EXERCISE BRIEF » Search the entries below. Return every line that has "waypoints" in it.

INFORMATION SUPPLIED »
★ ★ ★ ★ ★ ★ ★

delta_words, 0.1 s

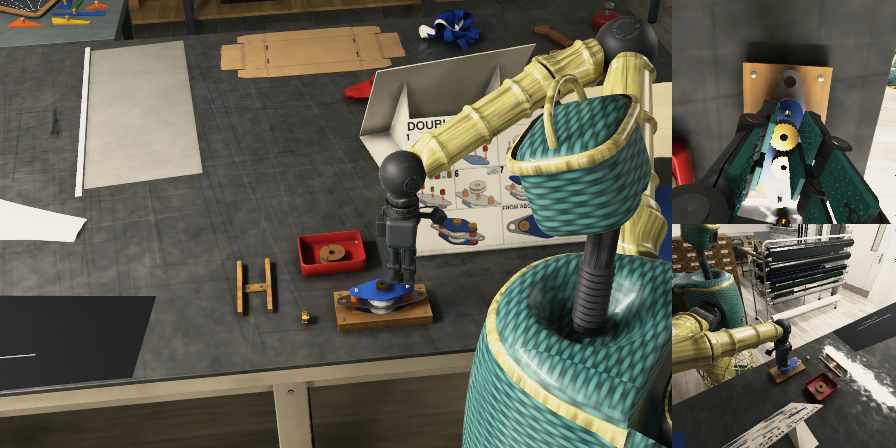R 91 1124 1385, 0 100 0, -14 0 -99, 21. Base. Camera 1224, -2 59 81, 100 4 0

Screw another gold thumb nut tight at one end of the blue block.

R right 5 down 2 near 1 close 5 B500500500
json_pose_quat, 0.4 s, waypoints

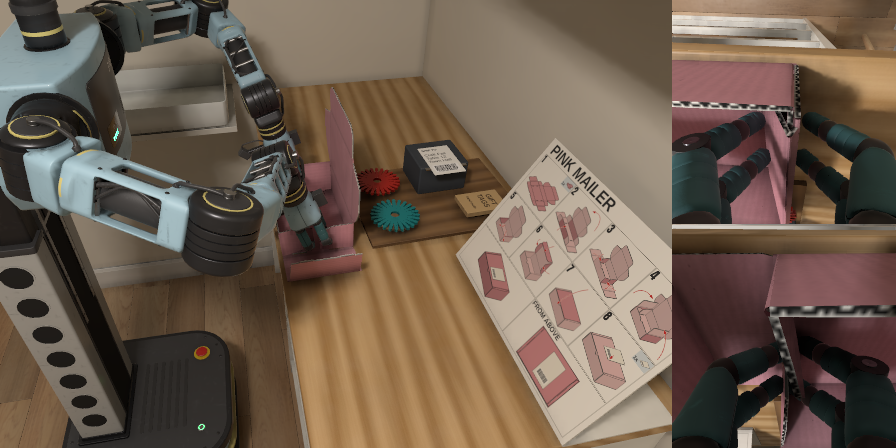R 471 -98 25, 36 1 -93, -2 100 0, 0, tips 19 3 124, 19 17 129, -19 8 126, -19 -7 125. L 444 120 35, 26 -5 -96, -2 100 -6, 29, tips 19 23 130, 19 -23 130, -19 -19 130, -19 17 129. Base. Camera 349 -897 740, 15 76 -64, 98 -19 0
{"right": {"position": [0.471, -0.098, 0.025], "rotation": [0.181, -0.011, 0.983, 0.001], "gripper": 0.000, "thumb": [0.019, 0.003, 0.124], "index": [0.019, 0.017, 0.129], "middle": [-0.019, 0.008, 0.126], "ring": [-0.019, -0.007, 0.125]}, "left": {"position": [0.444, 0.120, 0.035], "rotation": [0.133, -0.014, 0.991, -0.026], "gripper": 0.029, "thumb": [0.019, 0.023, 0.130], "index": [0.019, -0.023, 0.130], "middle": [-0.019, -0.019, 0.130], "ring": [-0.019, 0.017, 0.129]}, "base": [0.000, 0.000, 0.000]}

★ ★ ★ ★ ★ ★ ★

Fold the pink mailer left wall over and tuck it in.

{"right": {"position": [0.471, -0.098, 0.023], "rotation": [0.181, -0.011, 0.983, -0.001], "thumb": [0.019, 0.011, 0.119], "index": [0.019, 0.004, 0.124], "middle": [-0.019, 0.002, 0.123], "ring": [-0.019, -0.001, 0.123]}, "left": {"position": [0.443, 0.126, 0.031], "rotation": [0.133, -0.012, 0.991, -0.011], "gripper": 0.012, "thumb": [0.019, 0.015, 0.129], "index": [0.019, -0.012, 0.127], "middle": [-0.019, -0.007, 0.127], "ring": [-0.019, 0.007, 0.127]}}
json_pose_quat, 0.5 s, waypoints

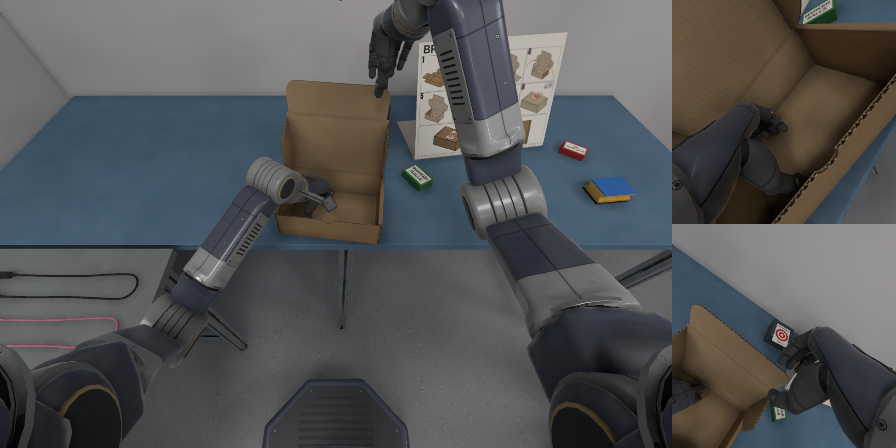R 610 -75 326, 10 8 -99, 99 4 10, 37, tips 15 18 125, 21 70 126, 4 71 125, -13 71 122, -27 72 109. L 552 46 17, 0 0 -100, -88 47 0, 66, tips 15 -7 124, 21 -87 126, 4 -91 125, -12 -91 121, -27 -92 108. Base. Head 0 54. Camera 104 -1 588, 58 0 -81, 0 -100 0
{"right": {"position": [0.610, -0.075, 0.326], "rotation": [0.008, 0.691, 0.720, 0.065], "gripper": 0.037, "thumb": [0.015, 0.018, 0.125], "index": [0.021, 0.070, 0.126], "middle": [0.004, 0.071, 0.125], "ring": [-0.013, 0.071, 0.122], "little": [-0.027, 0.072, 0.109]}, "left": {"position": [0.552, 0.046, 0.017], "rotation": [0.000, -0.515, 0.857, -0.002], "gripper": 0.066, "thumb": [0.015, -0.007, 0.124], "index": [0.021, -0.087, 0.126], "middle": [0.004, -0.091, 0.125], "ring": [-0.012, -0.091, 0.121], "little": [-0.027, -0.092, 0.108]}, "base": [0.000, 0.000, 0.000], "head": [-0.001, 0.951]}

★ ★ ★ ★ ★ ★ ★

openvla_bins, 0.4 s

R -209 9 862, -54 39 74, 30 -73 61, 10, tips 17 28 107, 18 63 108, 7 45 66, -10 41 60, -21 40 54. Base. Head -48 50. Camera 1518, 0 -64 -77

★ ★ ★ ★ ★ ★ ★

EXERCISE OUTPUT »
json_pose_quat, 0.4 s, waypoints
json_pose_quat, 0.5 s, waypoints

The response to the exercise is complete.